Yönetmen McQueen’in Enda Walch ile müştereken yazdıkları senaryo iki özelliğiyle öne çıkıyor. Şiddet sahnelerini ve hapishane koşullarını olanca çıplaklığıyla sergilemesi ve açlık grevi yapan bir insanın ölüme gidişini gerçekçi ve karamsar bir tonla işlemesi.
Mahkumları dövmekten elleri kanayan bir gardıyanın ellerini soğuk suya bastırması sekansıyla açılan film, ilk yarım saatinde gardiyanların mahkumlar üzerinde sağlamaya çalıştıkları acımasız baskıya ve muhkamların karşı duruşunu anlatıyor.
Mahkumların fiziksel olarak maruz kaldıkları şiddet ve aşağılanma, insan onurunun ayaklar altına alınması izleyiciyi öyle bir isyan noktasına taşıyor ki, annesini düşkünler yurdunda ziyarete giden gardiyanın, IRA militanı tarafından katledilmesine kimse üzülmüyor.
Yerimizin darlığı sebebiyle konusunu veremediğimiz “Açlık”ın 1981’de İrlanda’nın Belfast kentinde, 65 günlük ölümcül açlık grevi sırasında milletvekili seçilen IRA militanı Bobby Sands’in, 27 yaşında noktalanan ömrünün son günlerini anlattığını söylemekle yetinelim.
Çoğu zaman sözsüz, repliksiz ama güçlü görüntülü bir anlatımı yeğleyen yönetmen McQueen, Sands ve arkadaşlarının kendilerine karşı yürütülen acımasız cezaevi politikalarına karşı, ellerindeki tek başkaldırı aracı olan bedenlerini kullanmalarını ustalıkla vurguluyor.
Bu arada gardiyanların ve IRA grevini bastırmaya çalışan polislerin psikolojilerini metne ustalıkla yediriyor.

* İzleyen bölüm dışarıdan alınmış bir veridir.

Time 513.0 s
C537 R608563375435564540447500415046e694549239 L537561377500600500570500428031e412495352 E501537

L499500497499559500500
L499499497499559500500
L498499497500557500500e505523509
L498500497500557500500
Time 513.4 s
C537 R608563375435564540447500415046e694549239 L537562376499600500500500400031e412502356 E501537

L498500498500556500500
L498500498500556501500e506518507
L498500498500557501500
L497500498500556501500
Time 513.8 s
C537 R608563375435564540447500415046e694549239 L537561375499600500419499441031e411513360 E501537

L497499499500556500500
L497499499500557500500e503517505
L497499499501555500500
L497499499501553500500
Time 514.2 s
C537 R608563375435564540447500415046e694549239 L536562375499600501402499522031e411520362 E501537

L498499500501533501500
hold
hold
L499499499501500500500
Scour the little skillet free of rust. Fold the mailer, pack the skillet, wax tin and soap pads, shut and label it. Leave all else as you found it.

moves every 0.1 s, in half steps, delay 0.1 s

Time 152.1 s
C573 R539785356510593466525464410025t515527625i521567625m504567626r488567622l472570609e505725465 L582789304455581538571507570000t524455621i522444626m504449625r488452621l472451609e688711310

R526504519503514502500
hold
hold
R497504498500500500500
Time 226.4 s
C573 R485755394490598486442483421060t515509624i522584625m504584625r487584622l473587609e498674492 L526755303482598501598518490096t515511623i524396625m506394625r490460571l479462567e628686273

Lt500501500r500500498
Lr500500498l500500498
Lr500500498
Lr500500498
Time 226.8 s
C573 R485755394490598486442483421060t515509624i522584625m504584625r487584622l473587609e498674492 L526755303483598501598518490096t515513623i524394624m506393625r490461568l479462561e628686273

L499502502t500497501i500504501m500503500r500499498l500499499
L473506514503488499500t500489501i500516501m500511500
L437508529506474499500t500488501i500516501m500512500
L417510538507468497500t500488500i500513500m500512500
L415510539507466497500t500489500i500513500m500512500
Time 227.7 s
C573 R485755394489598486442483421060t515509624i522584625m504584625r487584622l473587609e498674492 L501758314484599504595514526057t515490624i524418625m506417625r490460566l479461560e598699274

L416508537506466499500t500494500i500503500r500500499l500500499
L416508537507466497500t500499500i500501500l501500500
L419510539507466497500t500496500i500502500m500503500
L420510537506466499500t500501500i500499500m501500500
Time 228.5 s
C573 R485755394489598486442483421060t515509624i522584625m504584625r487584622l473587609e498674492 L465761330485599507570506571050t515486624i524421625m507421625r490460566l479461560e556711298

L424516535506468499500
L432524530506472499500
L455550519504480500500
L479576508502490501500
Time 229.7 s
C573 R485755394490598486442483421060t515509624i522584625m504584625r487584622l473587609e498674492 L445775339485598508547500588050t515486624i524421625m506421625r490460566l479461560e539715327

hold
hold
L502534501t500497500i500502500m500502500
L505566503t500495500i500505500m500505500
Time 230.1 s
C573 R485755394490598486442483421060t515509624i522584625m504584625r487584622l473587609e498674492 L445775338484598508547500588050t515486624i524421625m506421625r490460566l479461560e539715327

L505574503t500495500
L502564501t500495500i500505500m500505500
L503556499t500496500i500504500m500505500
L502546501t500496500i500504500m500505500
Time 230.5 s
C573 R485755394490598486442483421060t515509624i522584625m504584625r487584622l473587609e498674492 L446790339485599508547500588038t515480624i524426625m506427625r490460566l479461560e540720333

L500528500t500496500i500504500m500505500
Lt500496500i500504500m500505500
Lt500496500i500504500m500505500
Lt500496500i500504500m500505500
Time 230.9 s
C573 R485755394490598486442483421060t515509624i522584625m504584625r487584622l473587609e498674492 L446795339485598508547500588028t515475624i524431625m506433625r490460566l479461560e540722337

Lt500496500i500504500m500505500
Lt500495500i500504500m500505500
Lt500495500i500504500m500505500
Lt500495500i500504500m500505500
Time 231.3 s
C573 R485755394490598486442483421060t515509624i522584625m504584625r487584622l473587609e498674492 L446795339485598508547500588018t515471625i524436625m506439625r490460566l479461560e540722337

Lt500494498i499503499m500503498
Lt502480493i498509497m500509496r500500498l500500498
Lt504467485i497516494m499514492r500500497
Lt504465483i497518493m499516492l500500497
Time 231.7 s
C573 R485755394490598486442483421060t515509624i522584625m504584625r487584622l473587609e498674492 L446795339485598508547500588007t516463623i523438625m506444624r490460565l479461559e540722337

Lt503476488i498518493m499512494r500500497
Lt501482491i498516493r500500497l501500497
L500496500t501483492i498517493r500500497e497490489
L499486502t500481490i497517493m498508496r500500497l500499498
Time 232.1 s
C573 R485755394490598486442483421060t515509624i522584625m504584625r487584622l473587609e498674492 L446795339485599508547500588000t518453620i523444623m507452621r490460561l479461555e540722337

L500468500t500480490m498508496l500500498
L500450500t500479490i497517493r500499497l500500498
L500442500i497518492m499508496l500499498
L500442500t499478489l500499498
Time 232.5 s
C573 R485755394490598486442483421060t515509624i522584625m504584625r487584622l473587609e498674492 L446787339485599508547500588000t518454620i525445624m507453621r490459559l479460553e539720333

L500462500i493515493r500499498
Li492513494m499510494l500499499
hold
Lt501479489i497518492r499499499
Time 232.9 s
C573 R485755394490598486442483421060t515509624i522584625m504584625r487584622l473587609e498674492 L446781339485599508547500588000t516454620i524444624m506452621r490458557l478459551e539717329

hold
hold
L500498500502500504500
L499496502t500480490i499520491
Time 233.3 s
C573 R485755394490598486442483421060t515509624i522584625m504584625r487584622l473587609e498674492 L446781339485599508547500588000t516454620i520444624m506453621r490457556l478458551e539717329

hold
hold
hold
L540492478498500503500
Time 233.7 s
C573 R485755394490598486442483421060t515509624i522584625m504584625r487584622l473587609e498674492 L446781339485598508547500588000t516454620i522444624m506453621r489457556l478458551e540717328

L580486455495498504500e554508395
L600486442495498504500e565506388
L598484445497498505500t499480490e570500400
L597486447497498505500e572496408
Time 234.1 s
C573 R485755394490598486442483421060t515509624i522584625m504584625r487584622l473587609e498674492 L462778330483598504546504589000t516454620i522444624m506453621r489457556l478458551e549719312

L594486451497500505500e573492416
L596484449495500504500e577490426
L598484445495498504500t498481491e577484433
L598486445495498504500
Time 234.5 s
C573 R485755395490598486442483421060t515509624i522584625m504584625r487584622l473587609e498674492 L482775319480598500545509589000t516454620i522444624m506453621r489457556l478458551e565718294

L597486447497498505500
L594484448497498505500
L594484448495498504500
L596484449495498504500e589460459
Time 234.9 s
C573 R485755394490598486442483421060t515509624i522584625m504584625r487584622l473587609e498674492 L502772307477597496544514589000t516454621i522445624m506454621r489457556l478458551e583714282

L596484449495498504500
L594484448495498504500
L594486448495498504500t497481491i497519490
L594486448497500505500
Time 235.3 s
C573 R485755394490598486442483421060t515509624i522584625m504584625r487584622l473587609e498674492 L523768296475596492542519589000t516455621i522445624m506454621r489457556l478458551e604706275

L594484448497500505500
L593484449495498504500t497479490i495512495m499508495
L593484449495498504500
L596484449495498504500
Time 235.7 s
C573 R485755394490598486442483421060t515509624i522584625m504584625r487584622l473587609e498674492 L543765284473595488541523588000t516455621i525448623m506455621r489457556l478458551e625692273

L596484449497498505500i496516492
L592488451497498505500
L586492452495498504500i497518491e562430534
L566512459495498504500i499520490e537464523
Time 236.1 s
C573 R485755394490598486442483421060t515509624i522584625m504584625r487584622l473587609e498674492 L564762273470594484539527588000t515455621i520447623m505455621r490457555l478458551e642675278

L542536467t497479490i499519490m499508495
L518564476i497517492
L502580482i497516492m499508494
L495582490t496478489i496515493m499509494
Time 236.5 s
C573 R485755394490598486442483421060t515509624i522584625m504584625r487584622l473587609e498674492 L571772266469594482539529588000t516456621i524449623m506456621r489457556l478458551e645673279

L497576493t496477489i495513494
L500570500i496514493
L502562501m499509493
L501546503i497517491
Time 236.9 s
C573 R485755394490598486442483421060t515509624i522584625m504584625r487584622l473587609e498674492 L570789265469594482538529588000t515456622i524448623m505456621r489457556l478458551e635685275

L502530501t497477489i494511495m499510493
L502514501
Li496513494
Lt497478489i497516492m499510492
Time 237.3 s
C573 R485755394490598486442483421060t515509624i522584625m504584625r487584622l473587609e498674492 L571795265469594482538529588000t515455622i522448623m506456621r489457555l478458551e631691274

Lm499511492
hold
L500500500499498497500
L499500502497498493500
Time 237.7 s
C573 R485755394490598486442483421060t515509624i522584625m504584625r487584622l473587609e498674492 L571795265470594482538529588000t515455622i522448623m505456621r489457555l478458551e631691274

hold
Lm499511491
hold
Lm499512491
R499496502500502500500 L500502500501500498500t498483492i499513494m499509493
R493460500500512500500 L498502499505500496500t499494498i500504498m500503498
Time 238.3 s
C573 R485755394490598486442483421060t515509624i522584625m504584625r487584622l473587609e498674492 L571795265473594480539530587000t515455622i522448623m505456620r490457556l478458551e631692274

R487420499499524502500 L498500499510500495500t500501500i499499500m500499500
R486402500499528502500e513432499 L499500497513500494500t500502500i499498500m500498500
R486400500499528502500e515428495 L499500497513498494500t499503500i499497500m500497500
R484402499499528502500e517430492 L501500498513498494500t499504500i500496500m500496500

Filmde Sands’ın açlık grevi kararını görüştüğü ve desteğini istediği, 22 dakikalık rahip Nolan sekansı, sinema antolojilerine geçmeye aday. Sağduyunun sesi olduğunu söyleyen Nolan, tutuklu IRA militanlarının eylemini, dini, hukuki ve politik açıdan sorguluyor.
Özetle yenilikçi ve insancıl yapısıyla, politik sinemanın güçlü temsilcisi “Açlık”ın güçlü bir ilk film olduğunu söyleyelim.